Indium

Administrative data

Endpoint:

reproductive toxicity, other

Type of information:

read-across based on grouping of substances (category approach)

Adequacy of study:

key study

Study period:

Not reported

Reliability:

2 (reliable with restrictions)

Rationale for reliability incl. deficiencies:

study well documented, meets generally accepted scientific principles, acceptable for assessment

Justification for type of information:

see section 13 in IUCLID for read-across justification report

Data source

Materials and methods

Principles of method if other than guideline:

Short-term reproductive toxicity screen. Female Swiss mice (group 1) were dosed for 20 days (study days 1-20) by gavage to 0, 50, 150 or 250 mg/kg/d InCl3. Males (group 3) were dosed for 17 days (study days 3-20) by gavage to 0, 50, 150 or 250 mg/kg/d.
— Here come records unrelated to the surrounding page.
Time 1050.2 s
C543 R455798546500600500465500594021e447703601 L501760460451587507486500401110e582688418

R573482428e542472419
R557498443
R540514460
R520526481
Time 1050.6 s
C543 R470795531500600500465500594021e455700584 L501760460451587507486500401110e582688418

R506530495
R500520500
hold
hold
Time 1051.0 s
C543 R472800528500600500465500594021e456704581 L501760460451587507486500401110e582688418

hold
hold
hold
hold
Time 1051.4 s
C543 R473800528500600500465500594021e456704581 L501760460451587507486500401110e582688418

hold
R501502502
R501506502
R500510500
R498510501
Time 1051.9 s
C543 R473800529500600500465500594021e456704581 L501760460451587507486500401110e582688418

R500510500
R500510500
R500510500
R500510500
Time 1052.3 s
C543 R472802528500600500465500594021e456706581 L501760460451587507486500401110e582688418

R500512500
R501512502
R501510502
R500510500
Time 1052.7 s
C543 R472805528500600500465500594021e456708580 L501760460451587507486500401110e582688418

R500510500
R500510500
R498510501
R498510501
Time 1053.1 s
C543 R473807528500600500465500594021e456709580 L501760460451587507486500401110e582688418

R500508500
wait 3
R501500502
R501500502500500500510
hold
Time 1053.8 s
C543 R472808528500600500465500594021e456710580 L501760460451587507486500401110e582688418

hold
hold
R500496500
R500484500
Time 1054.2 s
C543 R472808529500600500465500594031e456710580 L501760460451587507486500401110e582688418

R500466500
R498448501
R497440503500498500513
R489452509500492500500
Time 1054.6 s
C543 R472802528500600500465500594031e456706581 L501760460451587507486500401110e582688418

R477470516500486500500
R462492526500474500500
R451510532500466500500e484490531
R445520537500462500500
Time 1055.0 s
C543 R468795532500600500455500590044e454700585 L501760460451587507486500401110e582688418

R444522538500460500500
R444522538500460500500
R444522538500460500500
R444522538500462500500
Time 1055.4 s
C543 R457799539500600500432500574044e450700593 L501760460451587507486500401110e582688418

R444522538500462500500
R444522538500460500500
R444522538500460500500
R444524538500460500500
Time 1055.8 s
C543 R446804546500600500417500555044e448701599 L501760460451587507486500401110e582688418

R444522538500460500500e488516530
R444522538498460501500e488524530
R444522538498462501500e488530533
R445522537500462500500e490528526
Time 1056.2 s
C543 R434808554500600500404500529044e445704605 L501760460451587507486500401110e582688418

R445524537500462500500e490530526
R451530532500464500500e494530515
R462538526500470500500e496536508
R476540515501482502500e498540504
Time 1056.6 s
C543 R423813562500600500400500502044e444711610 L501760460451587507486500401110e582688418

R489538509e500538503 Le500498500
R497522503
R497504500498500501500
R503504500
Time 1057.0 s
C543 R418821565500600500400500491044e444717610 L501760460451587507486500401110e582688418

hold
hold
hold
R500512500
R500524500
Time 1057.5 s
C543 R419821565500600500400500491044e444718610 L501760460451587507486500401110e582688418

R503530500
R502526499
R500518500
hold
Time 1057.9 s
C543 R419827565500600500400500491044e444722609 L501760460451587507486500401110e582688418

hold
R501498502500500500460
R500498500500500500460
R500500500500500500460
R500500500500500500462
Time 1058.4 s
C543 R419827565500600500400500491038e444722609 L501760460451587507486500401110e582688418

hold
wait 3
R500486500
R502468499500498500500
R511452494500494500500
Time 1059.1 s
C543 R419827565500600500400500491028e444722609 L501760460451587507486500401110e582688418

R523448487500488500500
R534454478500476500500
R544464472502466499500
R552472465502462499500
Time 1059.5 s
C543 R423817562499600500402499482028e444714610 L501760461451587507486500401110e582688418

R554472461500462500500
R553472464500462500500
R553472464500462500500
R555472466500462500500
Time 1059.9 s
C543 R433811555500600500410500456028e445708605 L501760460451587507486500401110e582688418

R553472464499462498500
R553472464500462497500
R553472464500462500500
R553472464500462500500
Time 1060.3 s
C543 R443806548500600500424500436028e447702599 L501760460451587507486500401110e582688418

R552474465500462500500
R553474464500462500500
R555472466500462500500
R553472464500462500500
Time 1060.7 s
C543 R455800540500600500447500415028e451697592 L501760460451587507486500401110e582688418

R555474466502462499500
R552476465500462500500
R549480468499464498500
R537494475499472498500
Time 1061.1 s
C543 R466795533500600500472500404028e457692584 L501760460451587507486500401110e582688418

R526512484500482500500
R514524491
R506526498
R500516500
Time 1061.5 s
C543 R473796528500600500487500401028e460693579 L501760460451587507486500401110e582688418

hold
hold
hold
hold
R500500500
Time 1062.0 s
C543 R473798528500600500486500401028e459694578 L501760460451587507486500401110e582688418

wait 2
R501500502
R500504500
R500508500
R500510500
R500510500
Males and females were cohabited and mated on study days 7-11.

GLP compliance:

no

Limit test:

no

Test material

Test animals

Species:

mouse

Strain:

Swiss

Sex:

male/female

Details on test animals or test system and environmental conditions:

TEST ANIMALS
- Source: Charles River Labs (Raleigh, NC)
- Age at study initiation: (P) 55-65 days
- Weight at study initiation: (P) 27-31g
- Housing: polycarbonate shoebox cages with harwood bedding (BetaChips, Northeastern Products Corp, Warrensburg, NY)
- Diet (ad libitum): NIH-07 feed
- Water (ad libitum): deionized water
- Acclimation period: 10-14 days

ENVIRONMENTAL CONDITIONS
- Temperature (°C): 20 ± 1°C
- Humidity (%): 50 ± 10%

Administration / exposure

Route of administration:

oral: gavage

Vehicle:

water

Details on exposure:

The test substance was dissolved in water at concentrations between 5 and 35mg/ml and administred to adult male and female Swiss mice daily by oral gavage.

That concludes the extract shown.